Однако и эта мысль ненадолго задержалась в его мозгу. Мне необязательно с ними встречаться. У источника никогда никого не было. А она теперь ушла. Я возвращаюсь…
Он сунул свои пожитки под пыльные колючие ветки ежевики, встал и пошел назад по тропе к порогу, к чистой воде родника и прильнул к ней, преклонив колени. Вода омыла его лицо и руки, смыла позор и страх с его души.
— Это мой дом, — сказал он земле, скалам и деревьям и, почти прижав губы к воде, прошептал: — Я — это вы. Я — это вы.
…В торговый центр он пришел к десяти и в пять минут одиннадцатого уже открывал кассу № 7. Донна глянула на него поверх своего аппарата:
— У тебя все в порядке, Бак?
Для Хью с тех пор, как он вчера ушел с работы на час раньше, уже успели пройти два дня и три ночи, и он никак не мог припомнить, почему Донне кажется, что у него что-то не в порядке.
— Конечно! — сказал он.
Она снизу доверху осмотрела Хью странным взглядом — одновременно циничным и любящим.
— И вовсе ты не болел, — сказала она. — У тебя были дела поинтереснее.
Звякнул ее кассовый аппарат — она получила деньги за упаковку кока-колы и пачку печенья с сыром от трясущегося, небритого старика. При этом Донна сказала, обращаясь одновременно к покупателю и Хью:
— Разве не прекрасно — быть молодым? Но я бы, например, ни за что не согласилась на это снова, хоть озолотите.

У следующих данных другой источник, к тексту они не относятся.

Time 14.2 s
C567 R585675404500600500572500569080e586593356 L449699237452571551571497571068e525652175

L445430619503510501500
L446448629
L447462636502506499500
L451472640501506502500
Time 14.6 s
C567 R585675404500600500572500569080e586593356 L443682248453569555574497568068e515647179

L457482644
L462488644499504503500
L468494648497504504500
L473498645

Особенно далеко вниз по течению он не заходил. Здесь ручей становился более узким и глубоким, и вода всегда казалась темнее. Если же от поляны у порога идти вверх по течению, то берега постепенно становились более открытыми, во многих местах виднелись светлые широкие полосы песчаных пляжей. Он дошел до того места, где ручей под сенью огромных ив резко сужался из-за выступающей красной скалы, которая изломанными ступенями поднималась над речным ложем. Здесь, возле крутого скалистого берега, вода пенилась и кипела, зато чуть ниже по течению образовалась широкая заводь, и притом довольно глубокая. Заводь со всех сторон обступили деревья, но сама водная гладь была чистой, как зеркало, и в ней отражались небеса. Здесь, среди девственной природы, царил дух отрешенности ото всего на свете и некоей самодостаточности. Казалось, что никто другой сюда никогда не придет.

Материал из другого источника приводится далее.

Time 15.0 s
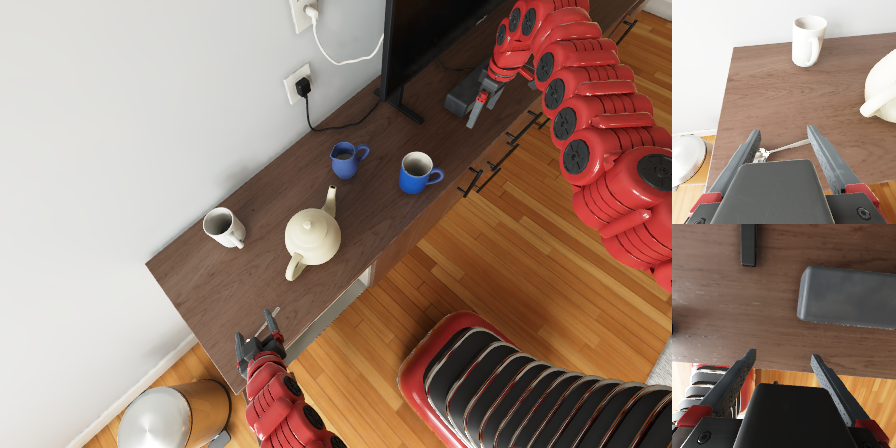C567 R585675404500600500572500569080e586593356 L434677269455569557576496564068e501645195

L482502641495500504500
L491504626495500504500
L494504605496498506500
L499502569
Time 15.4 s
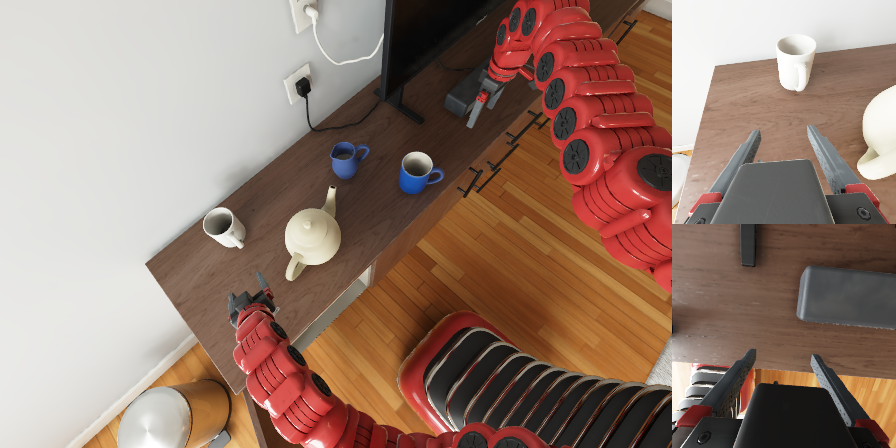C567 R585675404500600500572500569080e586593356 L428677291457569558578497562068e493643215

Он устроил подходящий тайник для своих пожитков в развилке низенького деревца, до такой степени заросшего диким виноградом с мелкими листьями, что и сам заметил развилку, только когда нащупал ее руками. Хью собрал немного хворосту — в основном ветки от ближайшего сухого дерева, — выложил на песке очаг в укромном месте, чуть повыше выступающей из берега красной скалы, и все приготовил для костра. Потом снял рубашку и джинсы и в полном молчании, держась ровно, вошел в спокойную воду. Прямо под красным скалистым берегом ему было с головой. Там он плавал, испытывая огромное тихое счастье, до тех пор, пока не стало больше сил терпеть ледяную воду, и только тогда, совершенно окоченев и дрожа всем телом, вылез на берег и разжег свой костер.
Пламя костра в ясных вечерних сумерках было прекрасно. Он присел возле костра на корточки, не одеваясь, стараясь кожей, костями впитать его жар. Потом наконец оделся, приготовил себе чашку крепкого сладкого шоколада, купленного на распродаже, и сидел, с наслаждением прихлебывая, отдыхая душой. Когда костер догорел, он присыпал пепелище песком, обулся и направился вверх по течению — исследовать берега.

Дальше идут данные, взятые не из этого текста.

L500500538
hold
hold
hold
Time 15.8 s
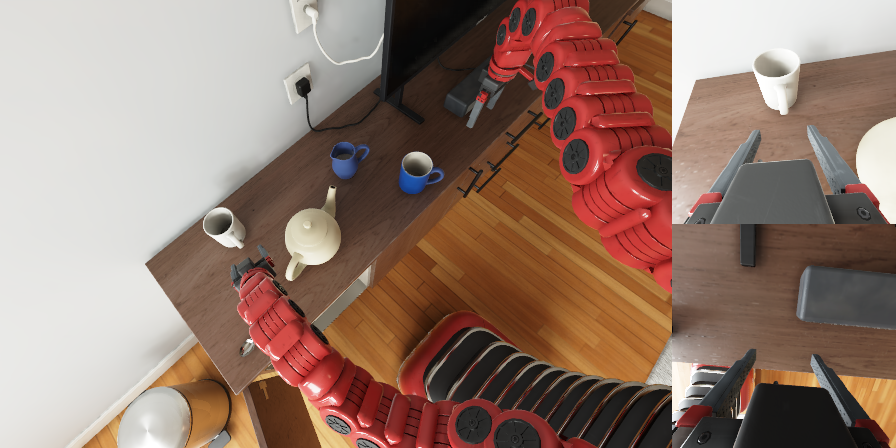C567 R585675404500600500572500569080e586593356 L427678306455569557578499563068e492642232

Теперь он бывал здесь каждый день. Половина его жизни проходила в вечерней стране. Здесь изменялся, становился спокойнее даже ритм его дыхания. Просыпаясь — а сон здесь был глубокий, темный, неодолимый, словно река, — он сначала некоторое время лежал, лениво слушая, как бежит вода и трепещут листья, и мечтал: я останусь здесь… я еще немного здесь побуду… Но так и не оставался. На работе в супермаркете или дома он не очень много думал о вечерней стране. Она существовала, и это все, что ему необходимо было знать, когда он проверял покупки на сумму в шестьдесят долларов или успокаивал мать после очередного тяжелого дня в конторе компании по займам, где она работала. Это место существовало, и он мог сюда вернуться — в эту тишину, туда, где жизнь обретала смысл, к ее истоку.
Проход больше ни разу не оказывался закрытым для него, и он почти забыл, что такое возможно. Видно, все тогда случилось из-за того, что она пришла оттуда, и именно поэтому смогла вывести его обратно, когда проход оказался закрыт. Иногда он думал о ней — осуждая и одновременно жалея. Если бы она не источала столько ненависти и яда, они, наверно, смогли бы поговорить. Он сам позволил выдворить себя, значит, сам и виноват. Она могла бы рассказать ему об этой стране. Она явно знала ее куда лучше, чем он, и гораздо дольше. Хоть сама и была не здешней, но знала здешних людей.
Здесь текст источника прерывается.